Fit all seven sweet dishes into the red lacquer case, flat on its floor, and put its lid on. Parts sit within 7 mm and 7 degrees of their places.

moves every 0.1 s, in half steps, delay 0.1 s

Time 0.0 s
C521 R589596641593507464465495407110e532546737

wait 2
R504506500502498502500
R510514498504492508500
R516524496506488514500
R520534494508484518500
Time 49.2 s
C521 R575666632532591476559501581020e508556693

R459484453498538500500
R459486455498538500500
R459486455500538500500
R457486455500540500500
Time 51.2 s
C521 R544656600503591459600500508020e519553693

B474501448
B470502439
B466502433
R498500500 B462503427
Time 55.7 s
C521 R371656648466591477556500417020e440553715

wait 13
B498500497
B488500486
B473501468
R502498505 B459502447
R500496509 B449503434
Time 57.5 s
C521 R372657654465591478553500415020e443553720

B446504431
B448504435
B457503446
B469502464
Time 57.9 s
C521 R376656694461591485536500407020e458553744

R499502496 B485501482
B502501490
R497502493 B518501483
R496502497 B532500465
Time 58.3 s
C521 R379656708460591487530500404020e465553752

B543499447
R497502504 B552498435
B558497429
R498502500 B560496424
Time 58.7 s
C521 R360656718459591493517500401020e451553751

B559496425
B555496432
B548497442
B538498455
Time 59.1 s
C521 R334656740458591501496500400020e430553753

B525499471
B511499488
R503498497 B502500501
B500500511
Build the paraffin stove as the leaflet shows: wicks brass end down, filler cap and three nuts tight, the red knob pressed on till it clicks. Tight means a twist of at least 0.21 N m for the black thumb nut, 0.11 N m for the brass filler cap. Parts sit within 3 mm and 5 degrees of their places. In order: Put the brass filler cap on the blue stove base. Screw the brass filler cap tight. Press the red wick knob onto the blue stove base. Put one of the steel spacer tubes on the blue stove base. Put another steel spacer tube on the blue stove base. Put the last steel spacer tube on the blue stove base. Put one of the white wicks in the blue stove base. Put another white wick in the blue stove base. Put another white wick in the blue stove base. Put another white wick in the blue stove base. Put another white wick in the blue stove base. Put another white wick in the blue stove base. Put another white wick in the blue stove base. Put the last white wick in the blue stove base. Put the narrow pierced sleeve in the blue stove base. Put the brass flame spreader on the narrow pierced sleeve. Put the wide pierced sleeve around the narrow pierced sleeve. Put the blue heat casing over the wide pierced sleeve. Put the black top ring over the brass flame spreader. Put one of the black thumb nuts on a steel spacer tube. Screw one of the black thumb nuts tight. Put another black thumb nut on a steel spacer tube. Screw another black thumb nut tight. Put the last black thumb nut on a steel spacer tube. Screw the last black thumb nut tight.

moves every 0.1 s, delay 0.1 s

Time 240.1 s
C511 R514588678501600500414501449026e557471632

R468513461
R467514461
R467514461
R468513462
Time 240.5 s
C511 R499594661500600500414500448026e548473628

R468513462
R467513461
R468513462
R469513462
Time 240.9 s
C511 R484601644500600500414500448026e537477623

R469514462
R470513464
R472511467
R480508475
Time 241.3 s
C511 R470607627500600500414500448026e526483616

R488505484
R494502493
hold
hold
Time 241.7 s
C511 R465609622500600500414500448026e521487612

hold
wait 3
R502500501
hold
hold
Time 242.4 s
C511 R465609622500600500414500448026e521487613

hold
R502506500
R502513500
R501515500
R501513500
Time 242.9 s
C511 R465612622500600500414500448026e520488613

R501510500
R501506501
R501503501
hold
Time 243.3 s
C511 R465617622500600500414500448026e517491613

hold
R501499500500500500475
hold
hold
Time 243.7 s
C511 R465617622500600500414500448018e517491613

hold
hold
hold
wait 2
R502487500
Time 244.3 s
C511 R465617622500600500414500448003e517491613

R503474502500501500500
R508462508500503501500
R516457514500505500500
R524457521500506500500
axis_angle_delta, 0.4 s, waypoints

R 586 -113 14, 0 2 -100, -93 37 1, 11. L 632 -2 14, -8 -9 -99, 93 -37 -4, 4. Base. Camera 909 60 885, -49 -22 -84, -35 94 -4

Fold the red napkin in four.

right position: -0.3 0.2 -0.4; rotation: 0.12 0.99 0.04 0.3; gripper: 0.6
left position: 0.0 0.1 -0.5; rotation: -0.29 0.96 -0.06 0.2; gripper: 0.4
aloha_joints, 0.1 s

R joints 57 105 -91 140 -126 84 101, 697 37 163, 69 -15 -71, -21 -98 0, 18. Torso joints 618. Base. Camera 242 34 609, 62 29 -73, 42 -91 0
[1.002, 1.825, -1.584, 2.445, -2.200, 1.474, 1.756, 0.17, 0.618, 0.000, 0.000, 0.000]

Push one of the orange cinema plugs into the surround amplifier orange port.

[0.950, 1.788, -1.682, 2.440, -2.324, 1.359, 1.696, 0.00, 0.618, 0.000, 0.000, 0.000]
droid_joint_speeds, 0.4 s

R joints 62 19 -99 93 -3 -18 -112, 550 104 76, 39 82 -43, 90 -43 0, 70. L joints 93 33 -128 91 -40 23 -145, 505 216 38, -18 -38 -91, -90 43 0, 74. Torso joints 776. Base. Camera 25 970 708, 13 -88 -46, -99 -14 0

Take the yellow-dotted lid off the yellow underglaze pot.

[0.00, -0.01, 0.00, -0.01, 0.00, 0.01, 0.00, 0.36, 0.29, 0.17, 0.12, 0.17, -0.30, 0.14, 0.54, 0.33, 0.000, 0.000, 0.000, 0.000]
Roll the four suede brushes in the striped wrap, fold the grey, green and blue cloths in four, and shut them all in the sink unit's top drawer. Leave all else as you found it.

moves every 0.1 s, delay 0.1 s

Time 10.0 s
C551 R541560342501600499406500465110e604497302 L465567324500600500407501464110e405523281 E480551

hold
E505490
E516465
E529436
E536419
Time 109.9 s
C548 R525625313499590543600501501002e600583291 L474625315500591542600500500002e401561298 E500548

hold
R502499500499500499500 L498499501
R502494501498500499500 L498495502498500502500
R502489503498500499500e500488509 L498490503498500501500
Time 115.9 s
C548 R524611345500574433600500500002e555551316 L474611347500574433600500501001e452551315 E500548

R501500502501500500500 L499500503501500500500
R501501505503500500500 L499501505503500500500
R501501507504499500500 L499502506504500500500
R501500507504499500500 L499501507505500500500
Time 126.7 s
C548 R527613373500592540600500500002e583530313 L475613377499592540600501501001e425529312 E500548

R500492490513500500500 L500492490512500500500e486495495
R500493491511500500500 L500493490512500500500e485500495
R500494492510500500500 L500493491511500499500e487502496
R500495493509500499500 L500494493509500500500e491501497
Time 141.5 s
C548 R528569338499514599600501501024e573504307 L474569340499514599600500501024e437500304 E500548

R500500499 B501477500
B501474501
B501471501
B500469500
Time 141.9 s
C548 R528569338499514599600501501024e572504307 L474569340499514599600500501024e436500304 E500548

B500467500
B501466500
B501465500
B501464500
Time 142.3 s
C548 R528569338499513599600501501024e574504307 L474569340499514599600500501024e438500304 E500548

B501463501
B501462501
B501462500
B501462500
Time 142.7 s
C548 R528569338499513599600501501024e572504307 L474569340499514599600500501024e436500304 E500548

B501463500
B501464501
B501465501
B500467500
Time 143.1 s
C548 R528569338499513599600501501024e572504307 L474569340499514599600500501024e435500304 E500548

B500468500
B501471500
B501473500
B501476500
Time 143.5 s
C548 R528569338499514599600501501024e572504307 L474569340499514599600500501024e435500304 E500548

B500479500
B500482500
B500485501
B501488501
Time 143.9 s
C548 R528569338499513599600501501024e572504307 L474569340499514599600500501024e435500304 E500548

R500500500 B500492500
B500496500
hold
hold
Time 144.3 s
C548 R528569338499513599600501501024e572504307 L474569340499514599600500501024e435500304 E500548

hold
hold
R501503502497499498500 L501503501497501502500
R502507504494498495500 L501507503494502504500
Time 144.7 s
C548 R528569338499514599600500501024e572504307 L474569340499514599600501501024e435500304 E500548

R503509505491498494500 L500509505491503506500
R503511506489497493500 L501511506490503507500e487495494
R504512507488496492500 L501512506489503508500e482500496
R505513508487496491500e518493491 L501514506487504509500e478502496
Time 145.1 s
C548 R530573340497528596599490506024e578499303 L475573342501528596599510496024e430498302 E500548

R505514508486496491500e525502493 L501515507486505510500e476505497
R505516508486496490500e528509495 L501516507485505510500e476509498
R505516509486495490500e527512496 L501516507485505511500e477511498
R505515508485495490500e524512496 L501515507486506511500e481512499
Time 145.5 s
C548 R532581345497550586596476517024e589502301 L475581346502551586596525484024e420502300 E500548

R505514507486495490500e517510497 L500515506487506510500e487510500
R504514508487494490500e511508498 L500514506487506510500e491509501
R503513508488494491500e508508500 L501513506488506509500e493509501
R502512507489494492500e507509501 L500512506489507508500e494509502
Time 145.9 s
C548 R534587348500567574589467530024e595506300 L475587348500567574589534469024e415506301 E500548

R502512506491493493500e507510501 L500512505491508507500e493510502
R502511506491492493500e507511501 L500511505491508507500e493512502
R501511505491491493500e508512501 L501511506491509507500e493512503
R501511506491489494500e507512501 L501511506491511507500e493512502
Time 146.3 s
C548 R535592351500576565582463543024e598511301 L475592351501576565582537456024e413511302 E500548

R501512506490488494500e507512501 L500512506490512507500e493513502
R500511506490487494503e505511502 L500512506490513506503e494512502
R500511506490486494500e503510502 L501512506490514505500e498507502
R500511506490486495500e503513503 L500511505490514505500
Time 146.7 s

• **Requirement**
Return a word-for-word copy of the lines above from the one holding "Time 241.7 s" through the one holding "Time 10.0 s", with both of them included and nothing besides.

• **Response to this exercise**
Time 241.7 s
C511 R465609622500600500414500448026e521487612

hold
wait 3
R502500501
hold
hold
Time 242.4 s
C511 R465609622500600500414500448026e521487613

hold
R502506500
R502513500
R501515500
R501513500
Time 242.9 s
C511 R465612622500600500414500448026e520488613

R501510500
R501506501
R501503501
hold
Time 243.3 s
C511 R465617622500600500414500448026e517491613

hold
R501499500500500500475
hold
hold
Time 243.7 s
C511 R465617622500600500414500448018e517491613

hold
hold
hold
wait 2
R502487500
Time 244.3 s
C511 R465617622500600500414500448003e517491613

R503474502500501500500
R508462508500503501500
R516457514500505500500
R524457521500506500500
axis_angle_delta, 0.4 s, waypoints

R 586 -113 14, 0 2 -100, -93 37 1, 11. L 632 -2 14, -8 -9 -99, 93 -37 -4, 4. Base. Camera 909 60 885, -49 -22 -84, -35 94 -4

Fold the red napkin in four.

right position: -0.3 0.2 -0.4; rotation: 0.12 0.99 0.04 0.3; gripper: 0.6
left position: 0.0 0.1 -0.5; rotation: -0.29 0.96 -0.06 0.2; gripper: 0.4
aloha_joints, 0.1 s

R joints 57 105 -91 140 -126 84 101, 697 37 163, 69 -15 -71, -21 -98 0, 18. Torso joints 618. Base. Camera 242 34 609, 62 29 -73, 42 -91 0
[1.002, 1.825, -1.584, 2.445, -2.200, 1.474, 1.756, 0.17, 0.618, 0.000, 0.000, 0.000]

Push one of the orange cinema plugs into the surround amplifier orange port.

[0.950, 1.788, -1.682, 2.440, -2.324, 1.359, 1.696, 0.00, 0.618, 0.000, 0.000, 0.000]
droid_joint_speeds, 0.4 s

R joints 62 19 -99 93 -3 -18 -112, 550 104 76, 39 82 -43, 90 -43 0, 70. L joints 93 33 -128 91 -40 23 -145, 505 216 38, -18 -38 -91, -90 43 0, 74. Torso joints 776. Base. Camera 25 970 708, 13 -88 -46, -99 -14 0

Take the yellow-dotted lid off the yellow underglaze pot.

[0.00, -0.01, 0.00, -0.01, 0.00, 0.01, 0.00, 0.36, 0.29, 0.17, 0.12, 0.17, -0.30, 0.14, 0.54, 0.33, 0.000, 0.000, 0.000, 0.000]
Roll the four suede brushes in the striped wrap, fold the grey, green and blue cloths in four, and shut them all in the sink unit's top drawer. Leave all else as you found it.

moves every 0.1 s, delay 0.1 s

Time 10.0 s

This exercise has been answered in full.